Toda la ciudad se volvió fiesta aquel día, se hizo más medieval, más bucólica y más cristiana. Había veintiséis grupos de gente alegre y endomingada, con su religioso en medio, andando lentamente, volviendo la cabeza, prestando atención a los pocos vehículos que ocupaban la calzada. Los habitantes estaban un poco acostumbrados a sucesos como aquél y no se molestaban mucho en distinguir unos de otros, los guapos y los feos, aquellos a quienes el hábito les iba bien y aquellos a quienes el hábito les iba mal.

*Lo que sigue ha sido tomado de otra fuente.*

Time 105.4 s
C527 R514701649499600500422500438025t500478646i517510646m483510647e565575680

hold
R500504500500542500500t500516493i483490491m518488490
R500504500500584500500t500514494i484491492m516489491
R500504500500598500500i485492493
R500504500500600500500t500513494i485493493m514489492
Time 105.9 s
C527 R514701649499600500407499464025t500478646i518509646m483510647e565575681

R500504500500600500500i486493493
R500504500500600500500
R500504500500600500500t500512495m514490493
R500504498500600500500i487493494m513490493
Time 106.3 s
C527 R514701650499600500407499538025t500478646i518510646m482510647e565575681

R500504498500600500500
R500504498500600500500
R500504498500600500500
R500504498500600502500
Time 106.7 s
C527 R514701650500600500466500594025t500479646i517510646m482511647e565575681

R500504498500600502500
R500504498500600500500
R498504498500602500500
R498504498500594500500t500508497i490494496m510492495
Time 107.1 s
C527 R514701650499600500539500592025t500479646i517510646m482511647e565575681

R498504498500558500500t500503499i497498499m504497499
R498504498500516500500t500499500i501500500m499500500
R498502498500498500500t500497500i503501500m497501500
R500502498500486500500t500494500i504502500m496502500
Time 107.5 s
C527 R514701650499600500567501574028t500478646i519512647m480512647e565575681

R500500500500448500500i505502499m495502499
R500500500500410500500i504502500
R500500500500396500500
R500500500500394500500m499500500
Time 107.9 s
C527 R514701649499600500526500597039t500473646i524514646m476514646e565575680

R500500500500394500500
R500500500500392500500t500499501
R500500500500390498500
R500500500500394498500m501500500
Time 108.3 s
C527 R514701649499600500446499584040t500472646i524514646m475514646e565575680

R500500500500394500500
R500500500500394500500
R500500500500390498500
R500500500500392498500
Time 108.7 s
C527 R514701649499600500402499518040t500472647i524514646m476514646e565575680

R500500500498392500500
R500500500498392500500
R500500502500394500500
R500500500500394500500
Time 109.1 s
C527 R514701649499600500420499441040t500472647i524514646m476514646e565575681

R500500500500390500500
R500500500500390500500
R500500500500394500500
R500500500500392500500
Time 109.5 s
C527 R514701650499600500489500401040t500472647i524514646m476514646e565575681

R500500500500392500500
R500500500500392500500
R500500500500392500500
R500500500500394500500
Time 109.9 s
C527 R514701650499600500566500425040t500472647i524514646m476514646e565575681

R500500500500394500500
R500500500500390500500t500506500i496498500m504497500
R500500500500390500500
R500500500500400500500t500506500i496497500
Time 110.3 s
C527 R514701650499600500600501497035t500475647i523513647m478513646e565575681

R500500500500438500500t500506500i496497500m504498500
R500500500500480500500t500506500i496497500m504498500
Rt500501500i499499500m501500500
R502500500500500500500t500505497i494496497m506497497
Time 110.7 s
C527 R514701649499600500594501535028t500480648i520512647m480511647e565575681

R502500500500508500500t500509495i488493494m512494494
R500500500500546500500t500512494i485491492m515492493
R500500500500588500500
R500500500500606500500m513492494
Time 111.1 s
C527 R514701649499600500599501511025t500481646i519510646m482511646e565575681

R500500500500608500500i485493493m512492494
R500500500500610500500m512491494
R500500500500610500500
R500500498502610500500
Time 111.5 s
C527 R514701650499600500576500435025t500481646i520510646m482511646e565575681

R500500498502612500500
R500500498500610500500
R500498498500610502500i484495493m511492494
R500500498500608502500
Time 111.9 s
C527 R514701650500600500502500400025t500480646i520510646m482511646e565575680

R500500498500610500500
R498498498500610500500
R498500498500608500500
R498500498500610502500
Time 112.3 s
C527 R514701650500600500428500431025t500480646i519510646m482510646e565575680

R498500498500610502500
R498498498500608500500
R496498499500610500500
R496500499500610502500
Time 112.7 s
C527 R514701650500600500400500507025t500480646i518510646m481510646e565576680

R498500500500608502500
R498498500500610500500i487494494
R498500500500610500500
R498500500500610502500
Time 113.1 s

Durante un año habían visto a centenares de ellos en sus salidas a visitar al dentista, en sus paseos del jueves, en sus procesiones del primer domingo de mes. Y eran tan parecidos ellos que las gentes de la ciudad hubieran jurado que en el convento no había veintiséis sino trescientos novicios.
Ahora que habían profesado, que iban a comenzar a estudiar los difíciles silogismos filosóficos, ahora que tenían los votos y eran frailes como los demás, la gente no les miraba, salvo algunas muchachas jóvenes, alguna mujer vieja y los taxistas en espera de clientes.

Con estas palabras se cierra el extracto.